The Yellow Bowl-one of my biggest childhood memories!
My mom had a set of Pyrex mixing bowls.  The largest is yellow.  Then the sizes go smaller and the colors change with sizes.  Green is next, then red, then blue. I am lucky enough to have kept these bowls when we cleaned out her house.  I wasn't using them because there was a point I felt that maybe she got Alzheimer's from the things she cooked with.  I wouldn't use her aluminum cookie sheets or her old Tupperware either.  I decided that Pyrex bowls are just that.  Pyrex bowls and that not using them was just silly.  So, I took them out and now I am using them every day!  (I know it's only been a week but they are present again in my life!)

Nora mixing the wet ingredients for the cake. 
This yellow bowl holds so many treasured memories for me.  My mom made macaroni salad, potato salad, and coleslaw in this bowl every summer.  She made her 'dressing' in it for holidays, often baking it right in the bowl.  Everything baked was mixed in this bowl until she got her kitchen aid from my grandmother (which my daughter has now).

Nora learning to sift the flower with Grampa's help.
This past weekend, instead of the stainless mixing bowls, I handed my yellow and green bowl to my granddaughter and husband to use to make a cake.  It may be my imagination but I really believe that the cakes we made this weekend tasted better out of this yellow bowl.  Who knows......all I know is that I am now on a quest to find pictures of my mom using her bowl because I know I have many of them. 

Today when I left my mom after a visit, I told her that I am going to use her yellow bowl tonight and I showed her a picture.  She smiled and said, "Yes, Yes, Yes!"  Who knows?  Maybe she was just babbling but then again, maybe she was happy that I was still using her yellow bowl.


Miss Nora Rose with the cake she baked with her grampa!

Wednesday, April 3, 2019

Hello??? Is Anyone Still Out There???

Hello!  I am wondering if anyone is still out there?

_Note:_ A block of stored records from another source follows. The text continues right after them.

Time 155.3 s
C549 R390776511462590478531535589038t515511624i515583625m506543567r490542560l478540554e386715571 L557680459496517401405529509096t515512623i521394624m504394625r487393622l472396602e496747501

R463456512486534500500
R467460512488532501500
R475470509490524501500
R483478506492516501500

It's been quite a long time since I have found the time or energy to write about all of the words spinning around in my head. It's been a rough school year.  It's been quite a year of changes and relearning how to be comfortable with the new norm, or what I guess would be the norm now.

For those of you wondering, my mom is still with me and I thank God on most days.  It's the days when I see sadness in her eyes that I wonder if she wouldn't be better off with God in heaven and with my dad and brother.  However, fleeting as those moments are, I treasure the fact that I can physically sit with her, talk to her, have a coffee with her, hold her hand, and most of all, hug her.  Every once in a while she squeezes my hand back or she tells me she loves me and that carries me through until our next visit.

Sitting with her today, I realized I am ready to be back.  I am ready to be writing again.  I plan to tell more stories so that I can pass them on.  I plan to share more pictures so that they are saved for my grandchildren to see.

I hope you are still there.  I hope that you still want to hear about how I am navigating my way through my new norm as the daughter of a mom who is in the final stages of Alzheimer's.

And if no one is out there, that is ok.  I know that I am doing this for me and no one else.  As the name says, I am journaling my way through life's chaos as an Alzheimer's daughter.